Presentation on theme: "Trial Information. The format of a jury trial In a jury trial, a defendant appears before the court to determine his/her innocence or guilt. A jury."— Presentation transcript:
The format of a jury trial In a jury trial, a defendant appears before the court to determine his/her innocence or guilt. A jury trial consists of a jury (6—12 people), a judge, a defendant, a defense attorney, a prosecuting attorney, and witnesses for both sides. It is the role of the prosecution to prove the guilt of the defendant. It is the role of the defense to establish reasonable doubt as to the guilt of the defendant.
The Judge The judge will oversee all court proceedings. The judge does not determine guilt or innocence. The judge will give orders and directions to the jury.
The Jury The role of the jury is to listen carefully to both sides of the case, then discuss the case with each other only and come to a conclusion. A jury that does not reach a unanimous conclusion within a set amount of time (as deemed appropriate by the judge) is referred to as a hung jury. In case of a hung jury, the trial is declared a mistrial.
The Prosecutor It is the role of the prosecutor to prove the guilt of the defendant. The prosecutor represents the state in which the crime took place. The prosecutor may call witnesses, as well as question any witnesses called by the defense. The prosecutor must give both an opening and closing statement (argument). These are delivered directly to the jury.
The Defense The role of the defense is to create reasonable doubt as to the guilt of the defendant in the minds of the jurists. The defense attorney will call witnesses to disprove the case presented by the prosecution, as well as question the prosecution’s witnesses. A defense attorney does not bear the burden of proof.
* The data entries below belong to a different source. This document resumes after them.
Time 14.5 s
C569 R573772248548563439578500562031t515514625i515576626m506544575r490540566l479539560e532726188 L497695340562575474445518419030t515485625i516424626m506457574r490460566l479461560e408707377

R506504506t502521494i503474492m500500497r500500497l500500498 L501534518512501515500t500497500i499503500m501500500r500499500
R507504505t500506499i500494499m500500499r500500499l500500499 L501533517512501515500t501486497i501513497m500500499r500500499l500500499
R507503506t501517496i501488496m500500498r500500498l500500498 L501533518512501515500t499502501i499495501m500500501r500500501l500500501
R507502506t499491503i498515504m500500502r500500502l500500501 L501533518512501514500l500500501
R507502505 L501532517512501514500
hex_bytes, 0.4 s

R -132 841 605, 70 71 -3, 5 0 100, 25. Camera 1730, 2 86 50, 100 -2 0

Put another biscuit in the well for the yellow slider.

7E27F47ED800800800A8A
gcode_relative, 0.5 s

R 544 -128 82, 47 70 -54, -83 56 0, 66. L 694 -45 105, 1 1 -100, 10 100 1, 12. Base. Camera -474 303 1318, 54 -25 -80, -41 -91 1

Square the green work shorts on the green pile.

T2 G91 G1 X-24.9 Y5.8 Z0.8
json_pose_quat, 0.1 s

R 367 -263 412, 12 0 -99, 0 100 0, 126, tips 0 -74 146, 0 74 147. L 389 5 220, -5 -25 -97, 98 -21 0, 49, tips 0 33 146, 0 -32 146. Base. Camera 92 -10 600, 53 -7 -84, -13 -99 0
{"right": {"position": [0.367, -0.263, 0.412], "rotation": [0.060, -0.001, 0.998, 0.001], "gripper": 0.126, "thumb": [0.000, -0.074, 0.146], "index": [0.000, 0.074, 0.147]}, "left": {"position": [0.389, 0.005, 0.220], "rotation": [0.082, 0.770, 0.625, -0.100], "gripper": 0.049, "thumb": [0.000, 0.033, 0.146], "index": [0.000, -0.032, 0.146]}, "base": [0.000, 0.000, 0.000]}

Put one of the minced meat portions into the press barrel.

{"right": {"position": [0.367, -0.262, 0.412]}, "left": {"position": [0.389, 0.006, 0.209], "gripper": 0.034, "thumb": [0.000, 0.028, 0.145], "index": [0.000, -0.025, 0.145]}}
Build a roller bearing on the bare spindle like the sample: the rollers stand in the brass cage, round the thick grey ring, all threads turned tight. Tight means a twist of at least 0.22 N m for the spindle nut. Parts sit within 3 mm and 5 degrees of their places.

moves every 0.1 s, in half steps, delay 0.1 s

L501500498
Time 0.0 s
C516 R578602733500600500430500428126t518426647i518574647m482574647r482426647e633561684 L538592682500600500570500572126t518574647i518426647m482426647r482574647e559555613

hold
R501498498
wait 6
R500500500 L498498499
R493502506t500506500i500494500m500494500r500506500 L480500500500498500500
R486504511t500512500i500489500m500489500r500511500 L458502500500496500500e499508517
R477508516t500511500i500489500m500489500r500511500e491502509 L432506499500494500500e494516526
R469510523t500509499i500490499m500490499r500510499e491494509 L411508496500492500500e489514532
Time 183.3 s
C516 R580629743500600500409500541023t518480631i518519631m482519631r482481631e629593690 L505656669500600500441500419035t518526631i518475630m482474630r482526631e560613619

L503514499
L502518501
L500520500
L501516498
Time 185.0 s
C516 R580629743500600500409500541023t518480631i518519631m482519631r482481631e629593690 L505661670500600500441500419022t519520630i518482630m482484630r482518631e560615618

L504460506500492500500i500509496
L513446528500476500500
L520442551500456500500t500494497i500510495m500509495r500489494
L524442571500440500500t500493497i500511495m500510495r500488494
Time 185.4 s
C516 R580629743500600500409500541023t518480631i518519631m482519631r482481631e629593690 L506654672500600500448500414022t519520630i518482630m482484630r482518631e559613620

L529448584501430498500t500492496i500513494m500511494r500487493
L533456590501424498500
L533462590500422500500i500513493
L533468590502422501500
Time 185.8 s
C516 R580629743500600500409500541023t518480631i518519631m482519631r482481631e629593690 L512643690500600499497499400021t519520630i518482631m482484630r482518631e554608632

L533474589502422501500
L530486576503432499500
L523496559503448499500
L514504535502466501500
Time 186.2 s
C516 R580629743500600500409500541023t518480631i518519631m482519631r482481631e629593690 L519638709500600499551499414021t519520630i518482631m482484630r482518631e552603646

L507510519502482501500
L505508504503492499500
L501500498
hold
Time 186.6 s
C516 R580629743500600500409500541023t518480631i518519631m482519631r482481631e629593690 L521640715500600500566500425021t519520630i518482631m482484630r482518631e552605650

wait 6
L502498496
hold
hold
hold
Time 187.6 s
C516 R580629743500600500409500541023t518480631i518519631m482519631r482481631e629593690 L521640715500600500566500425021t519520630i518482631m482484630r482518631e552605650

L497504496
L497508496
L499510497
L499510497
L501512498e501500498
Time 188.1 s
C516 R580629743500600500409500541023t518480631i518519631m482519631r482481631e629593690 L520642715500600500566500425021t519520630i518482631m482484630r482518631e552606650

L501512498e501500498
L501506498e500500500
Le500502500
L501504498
Terminology Hung Jury—a jury which cannot reach a verdict after extensive time spent deliberating Mistrial—a trial that is deemed invalid due to an error or a hung jury. If a mistrial is declared, the defendant may not be retried for the same crime. (5 th Amendment)
Terminology Opening Statement—a speech given by the prosecutor and defense giving an overview of the case. The prosecution always gives the first opening statement. Closing Argument—speech given by the prosecutor and defense providing a review and analysis of the evidence presented during the trial.
Terminology Direct Examination—the questioning of witnesses by the side which called the witness Cross-Examination—the questioning of witnesses called by the opposing counsel
Rules of Evidence Leading Questions—a leading question is a question that leads the witness to the desired answer, for example, “You saw the defendant at the movie that night, didn’t you?” This question is leading the witness to say exactly what the attorney wants him/her to say. In the case of a leading question, the opposing counsel should object. For example, “Objection, the counsel is leading the witness.”
Rules of Evidence Relevance—all questions asked by counsel and answers given by witnesses must be relevant to the case. In the case of an irrelevant question, or answer, opposing counsel should object.
Rules of Evidence Hearsay—an out-of-court statement, either written or verbal Example: “Bob told me he was going to steal Joe’s car.” That is hearsay because Bob is not there to speak for himself. Hearsay is cause for objection. Exceptions to the rule: a statement made directly to the witness by someone in the courtroom, a statement made directly to the witness by someone who is now dead, or when the hearsay describes someone’s state of mind
Rules of Evidence Firsthand Knowledge—the witness may only testify to that which he/she has firsthand knowledge. In other words, the witness has to have heard or seen exactly what he/she is testifying to.
Rules of Evidence Opinions—witnesses may only give opinions if he/she is a qualified (expert) in the area of concern. For example, a doctor is qualified to give opinions on medical issues whereas a bus driver is not. Any opinions given by unqualified witnesses are cause for objection by opposing counsel.